Ag+(aq) + X-(aq) → AgX(s)
The time taken for the precipitate to appear can be recorded. An ethanol solvent is also added - this allows the water and haloalkane to mix, producing a single solution rather than two layers.
Compare the rate of hydrolysis of different haloalkanes:
1) Set up three test tubes containing 1 cm3 of ethanol. Add two drops of the following haloalkane to each test tube, placing them in a 60° water bath: 1-chlorobutane, 1-bromobutane, and 1-iodobutane.
2) Set up three test tubes containing 1 cm3 of 0.1 mol dm-3 aqueous silver nitrate, also placing them in a 60° water bath.
3) Once all of the test tubes have reached a constant temperature, add the silver nitrate to the haloalkanes. Immediately start a stop clock.

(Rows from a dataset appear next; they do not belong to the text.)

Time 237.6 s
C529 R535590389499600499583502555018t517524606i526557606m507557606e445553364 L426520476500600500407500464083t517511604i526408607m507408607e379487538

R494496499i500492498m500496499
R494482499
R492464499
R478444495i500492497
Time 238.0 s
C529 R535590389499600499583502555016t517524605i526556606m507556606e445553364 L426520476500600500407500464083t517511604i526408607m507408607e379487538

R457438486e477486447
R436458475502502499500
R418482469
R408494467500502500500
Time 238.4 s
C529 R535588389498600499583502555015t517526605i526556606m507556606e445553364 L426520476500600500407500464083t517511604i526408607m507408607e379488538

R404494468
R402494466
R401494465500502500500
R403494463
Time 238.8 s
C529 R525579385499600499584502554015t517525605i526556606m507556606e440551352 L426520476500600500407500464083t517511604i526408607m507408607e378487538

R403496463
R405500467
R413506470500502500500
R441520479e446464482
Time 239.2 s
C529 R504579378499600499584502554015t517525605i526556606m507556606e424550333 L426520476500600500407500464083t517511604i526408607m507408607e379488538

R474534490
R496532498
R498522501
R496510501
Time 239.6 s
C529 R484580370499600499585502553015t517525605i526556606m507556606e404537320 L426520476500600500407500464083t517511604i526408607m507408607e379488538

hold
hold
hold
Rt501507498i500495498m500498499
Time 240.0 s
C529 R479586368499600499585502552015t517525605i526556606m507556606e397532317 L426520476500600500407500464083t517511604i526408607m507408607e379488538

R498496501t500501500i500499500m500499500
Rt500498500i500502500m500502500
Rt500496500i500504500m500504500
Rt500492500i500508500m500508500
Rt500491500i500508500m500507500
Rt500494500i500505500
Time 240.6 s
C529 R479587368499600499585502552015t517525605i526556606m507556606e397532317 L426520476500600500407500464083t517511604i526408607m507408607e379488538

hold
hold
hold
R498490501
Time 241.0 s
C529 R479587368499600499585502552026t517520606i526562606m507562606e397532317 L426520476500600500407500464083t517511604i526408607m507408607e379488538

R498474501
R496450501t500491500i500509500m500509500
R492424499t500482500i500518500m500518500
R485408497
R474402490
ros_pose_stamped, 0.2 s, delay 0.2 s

3) Record the time taken for each precipitate to form. 1-chlorobutane forms a white precipitate, 1-bromobutane forms a cream precipitate, and 1-iodobutane forms a yellow precipitate.
Iodoalkanes are the must reactive haloalkanes (forming the quickest precipitate and alcohol), followed by bromoalkanes, with chloroalkanes reacting the slowest.
The length of the alkyl chain, the amount of moles of haloalkanes used, the concentration and the volume of the reactants should all be kept constant.
4.2.2 d) Explain the trend in the rate of hydrolysis of primary haloalkanes.
The rate of hydrolysis of primary haloalkanes is dependent on bond enthalpies. As you go down the group, the C-X bond enthalpies decrease. This is a result of:
1) Increasing atomic radius in the halogens - the successive addition of shells creates a larger distance between the bonding pair of electrons in the outer shell and the positive nuclei.
2) Increased electron shielding - as the number of inner shells increases, more electrons shield the bonding pair of electrons from the attraction of the positive nuclei.
So as you go down the group, the electrostatic force of attraction is weakened, and the covalent C-X bond is easier to break (less energy is required to overcome lower bond enthalpies). This is why the rate of hydrolysis increases as you go down group 7.
4.2.2 e) i) How are halogen radicals produced from CFCs?
Chlorofluorocarbons (CFCs) are haloalkanes made solely of chlorine, fluorine and carbon. Halogen radicals are formed by the action of UV radiation on CFCs in the upper atmosphere, where the C-Cl bonds undergoes homolytic fission: C2F2Cl2 → C2F2Cl• + Cl• [Initiation]
[The reason the C-Cl bond breaks is because it has the lowest bond enthalpy]